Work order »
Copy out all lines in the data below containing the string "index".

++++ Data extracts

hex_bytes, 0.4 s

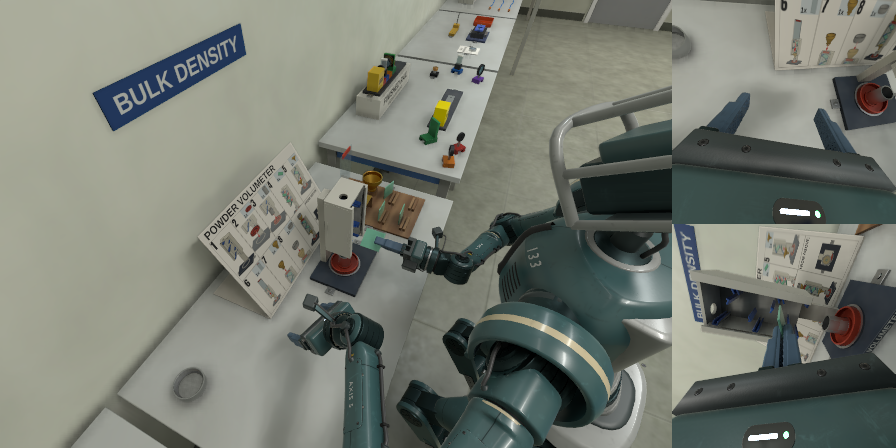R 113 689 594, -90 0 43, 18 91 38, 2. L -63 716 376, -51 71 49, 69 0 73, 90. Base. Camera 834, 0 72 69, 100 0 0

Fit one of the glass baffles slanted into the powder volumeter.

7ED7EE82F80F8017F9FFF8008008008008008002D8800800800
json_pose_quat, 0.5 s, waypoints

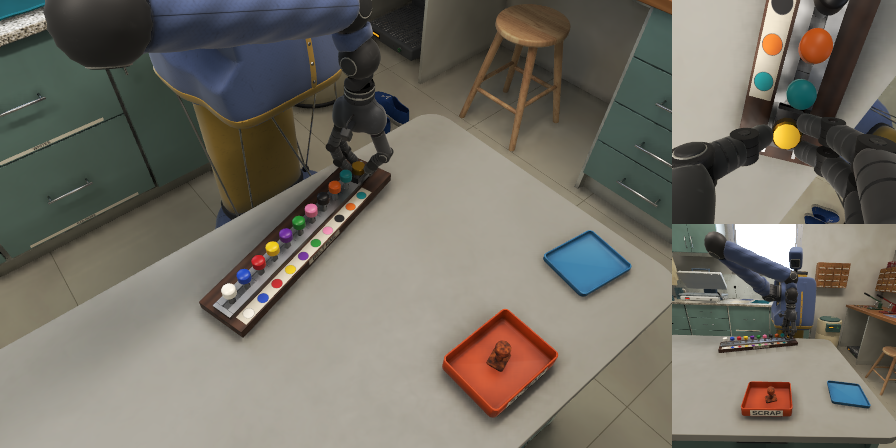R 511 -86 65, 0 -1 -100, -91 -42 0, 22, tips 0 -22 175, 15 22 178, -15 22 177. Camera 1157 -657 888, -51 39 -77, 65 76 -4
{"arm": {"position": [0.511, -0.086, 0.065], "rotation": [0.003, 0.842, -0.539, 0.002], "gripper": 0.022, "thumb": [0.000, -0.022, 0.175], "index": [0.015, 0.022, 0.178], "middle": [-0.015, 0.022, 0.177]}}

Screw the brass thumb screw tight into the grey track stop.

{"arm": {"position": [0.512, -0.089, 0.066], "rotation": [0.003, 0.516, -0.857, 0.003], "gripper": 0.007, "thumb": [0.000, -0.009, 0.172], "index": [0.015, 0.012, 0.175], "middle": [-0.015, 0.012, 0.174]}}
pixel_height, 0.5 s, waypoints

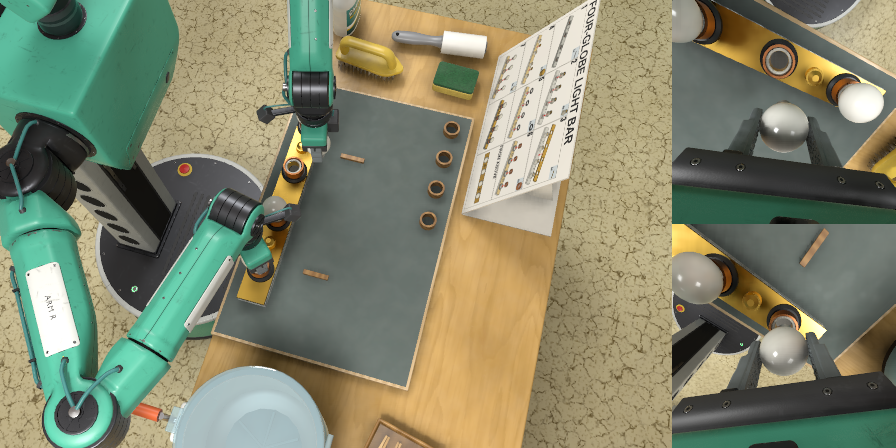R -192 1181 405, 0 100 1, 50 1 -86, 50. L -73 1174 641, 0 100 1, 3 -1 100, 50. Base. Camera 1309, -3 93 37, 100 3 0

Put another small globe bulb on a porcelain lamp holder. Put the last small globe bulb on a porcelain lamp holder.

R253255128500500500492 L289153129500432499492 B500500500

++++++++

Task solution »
{"arm": {"position": [0.511, -0.086, 0.065], "rotation": [0.003, 0.842, -0.539, 0.002], "gripper": 0.022, "thumb": [0.000, -0.022, 0.175], "index": [0.015, 0.022, 0.178], "middle": [-0.015, 0.022, 0.177]}}
{"arm": {"position": [0.512, -0.089, 0.066], "rotation": [0.003, 0.516, -0.857, 0.003], "gripper": 0.007, "thumb": [0.000, -0.009, 0.172], "index": [0.015, 0.012, 0.175], "middle": [-0.015, 0.012, 0.174]}}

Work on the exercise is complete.